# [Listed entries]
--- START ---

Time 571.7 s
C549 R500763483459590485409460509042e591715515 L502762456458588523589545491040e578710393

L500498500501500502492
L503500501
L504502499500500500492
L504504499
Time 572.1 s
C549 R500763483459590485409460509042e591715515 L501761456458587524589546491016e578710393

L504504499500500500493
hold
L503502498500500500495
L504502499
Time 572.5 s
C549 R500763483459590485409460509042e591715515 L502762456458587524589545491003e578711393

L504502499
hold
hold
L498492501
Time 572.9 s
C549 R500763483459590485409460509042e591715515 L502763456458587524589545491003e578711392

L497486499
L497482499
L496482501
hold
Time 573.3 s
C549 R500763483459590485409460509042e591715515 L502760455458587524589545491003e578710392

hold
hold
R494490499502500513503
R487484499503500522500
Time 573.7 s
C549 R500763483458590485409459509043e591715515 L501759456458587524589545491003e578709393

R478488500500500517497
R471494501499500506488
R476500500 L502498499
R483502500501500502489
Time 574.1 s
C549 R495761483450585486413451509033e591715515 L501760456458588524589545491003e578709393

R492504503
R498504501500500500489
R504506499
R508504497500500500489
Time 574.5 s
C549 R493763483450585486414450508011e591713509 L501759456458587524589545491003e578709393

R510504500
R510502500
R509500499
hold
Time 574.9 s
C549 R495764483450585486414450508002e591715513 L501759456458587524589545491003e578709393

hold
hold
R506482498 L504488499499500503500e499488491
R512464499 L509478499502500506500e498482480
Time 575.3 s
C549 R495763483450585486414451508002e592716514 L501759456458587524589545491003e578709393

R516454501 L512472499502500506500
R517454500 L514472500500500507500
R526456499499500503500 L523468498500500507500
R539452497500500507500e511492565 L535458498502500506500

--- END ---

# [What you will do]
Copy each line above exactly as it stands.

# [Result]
Time 571.7 s
C549 R500763483459590485409460509042e591715515 L502762456458588523589545491040e578710393

L500498500501500502492
L503500501
L504502499500500500492
L504504499
Time 572.1 s
C549 R500763483459590485409460509042e591715515 L501761456458587524589546491016e578710393

L504504499500500500493
hold
L503502498500500500495
L504502499
Time 572.5 s
C549 R500763483459590485409460509042e591715515 L502762456458587524589545491003e578711393

L504502499
hold
hold
L498492501
Time 572.9 s
C549 R500763483459590485409460509042e591715515 L502763456458587524589545491003e578711392

L497486499
L497482499
L496482501
hold
Time 573.3 s
C549 R500763483459590485409460509042e591715515 L502760455458587524589545491003e578710392

hold
hold
R494490499502500513503
R487484499503500522500
Time 573.7 s
C549 R500763483458590485409459509043e591715515 L501759456458587524589545491003e578709393

R478488500500500517497
R471494501499500506488
R476500500 L502498499
R483502500501500502489
Time 574.1 s
C549 R495761483450585486413451509033e591715515 L501760456458588524589545491003e578709393

R492504503
R498504501500500500489
R504506499
R508504497500500500489
Time 574.5 s
C549 R493763483450585486414450508011e591713509 L501759456458587524589545491003e578709393

R510504500
R510502500
R509500499
hold
Time 574.9 s
C549 R495764483450585486414450508002e591715513 L501759456458587524589545491003e578709393

hold
hold
R506482498 L504488499499500503500e499488491
R512464499 L509478499502500506500e498482480
Time 575.3 s
C549 R495763483450585486414451508002e592716514 L501759456458587524589545491003e578709393

R516454501 L512472499502500506500
R517454500 L514472500500500507500
R526456499499500503500 L523468498500500507500
R539452497500500507500e511492565 L535458498502500506500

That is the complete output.